5. Complex pedigree or Case/Control study

Complex Pedigree

  1. Case:Large Cohort or family screened. Expected inheritance : complex or incomplete penetrance.
  2. Strategy Select variants with minimal occurence ratio in cases, and maximal occurence ratio in controls
  3. Order your affected in unaffected samples into two seperate projects from the sample management page. In this case:
    1. Project Complex_Pedigree_Affected : Individuals 12, 14, 37, 1, 34 and 38
    2. Project Complex_Pedigree_Unaffected : All other available individuals
  4. At 'Variant Filter', select an affected sample (eg. Indv0001)
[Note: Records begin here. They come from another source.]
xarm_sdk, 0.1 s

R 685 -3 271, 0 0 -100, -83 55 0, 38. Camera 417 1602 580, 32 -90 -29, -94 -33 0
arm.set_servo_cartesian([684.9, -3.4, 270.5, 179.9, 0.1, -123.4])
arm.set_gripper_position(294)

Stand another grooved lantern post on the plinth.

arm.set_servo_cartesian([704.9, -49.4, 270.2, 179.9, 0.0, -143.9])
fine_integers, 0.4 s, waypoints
  5. Set the following filters:
    1. Filter On Occurence : 'Match', 'Relative Occurence By Project', 'Cases_Project', 'Bigger Than', '0.83'. This allows one false-negative amongst the 6 affected samples.
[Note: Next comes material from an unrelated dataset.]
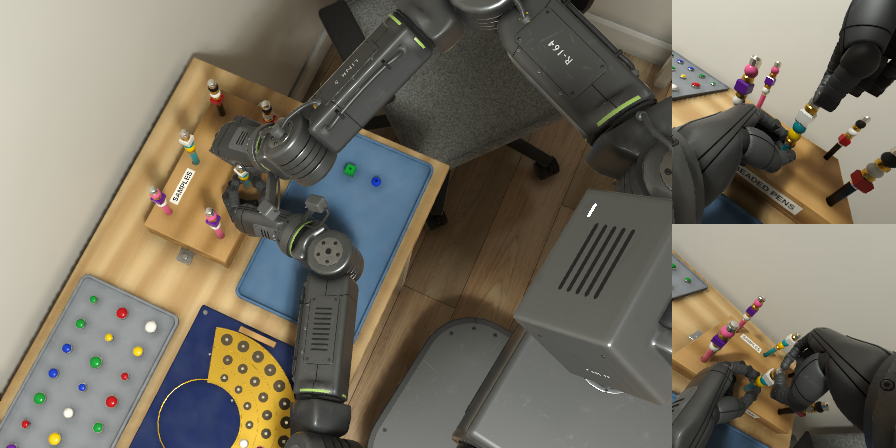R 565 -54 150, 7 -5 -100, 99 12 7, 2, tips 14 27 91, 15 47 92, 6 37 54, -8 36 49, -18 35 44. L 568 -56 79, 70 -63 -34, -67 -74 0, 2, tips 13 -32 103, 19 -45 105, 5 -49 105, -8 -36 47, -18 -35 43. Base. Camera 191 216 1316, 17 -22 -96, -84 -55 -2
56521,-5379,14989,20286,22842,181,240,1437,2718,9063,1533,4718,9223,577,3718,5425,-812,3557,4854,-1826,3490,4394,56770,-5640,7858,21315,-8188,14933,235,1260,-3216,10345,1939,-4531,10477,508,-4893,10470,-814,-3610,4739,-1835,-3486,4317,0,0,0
    2. Filter On Occurence : 'Match', 'Relative Occurence By Prroject', 'Control_Project', 'Smaller Than' '0.1'. This allows healthy family members to carry the mutation. Adjust this value to reflect the degree of penetrance.
  6. Select Filters with regard to function (eg RefSeq, snpEff, CADD, ...)
  7. At 'Filter Logic', further refine the filtering scheme if necessary. As shown in the example below, you might want to bypass quality filters, if a mutation is known in ClinVar to be pahogenic. As an example, the scheme now returns all high quality variants highly represented in affected family members and rare among the healthy siblings. In addition, it will return known pathogenic mutations from ClinVar, and high quality variants with a CADD-score over 40, which are also very likely to be pathogenic, regardless of frequencies in the pedigree.
    Complex Pedigree
  8. Select Annotations
  9. Execute Query

Here we say that 90% of the affected family members should harbour the mutant allele, while at most 10% of unaffected family members may harbour it. Setting the affected-ratio to less than 100% allows for false negative calls, while setting a maximal ratio for unaffected family members allows for incomplete penetrance. This filtering approach is also available using absolute occurence numbers, when the pedigree is too small for frequency measures. In case of large case/control cohorts, a similar approach with adequate frequencies can be applied.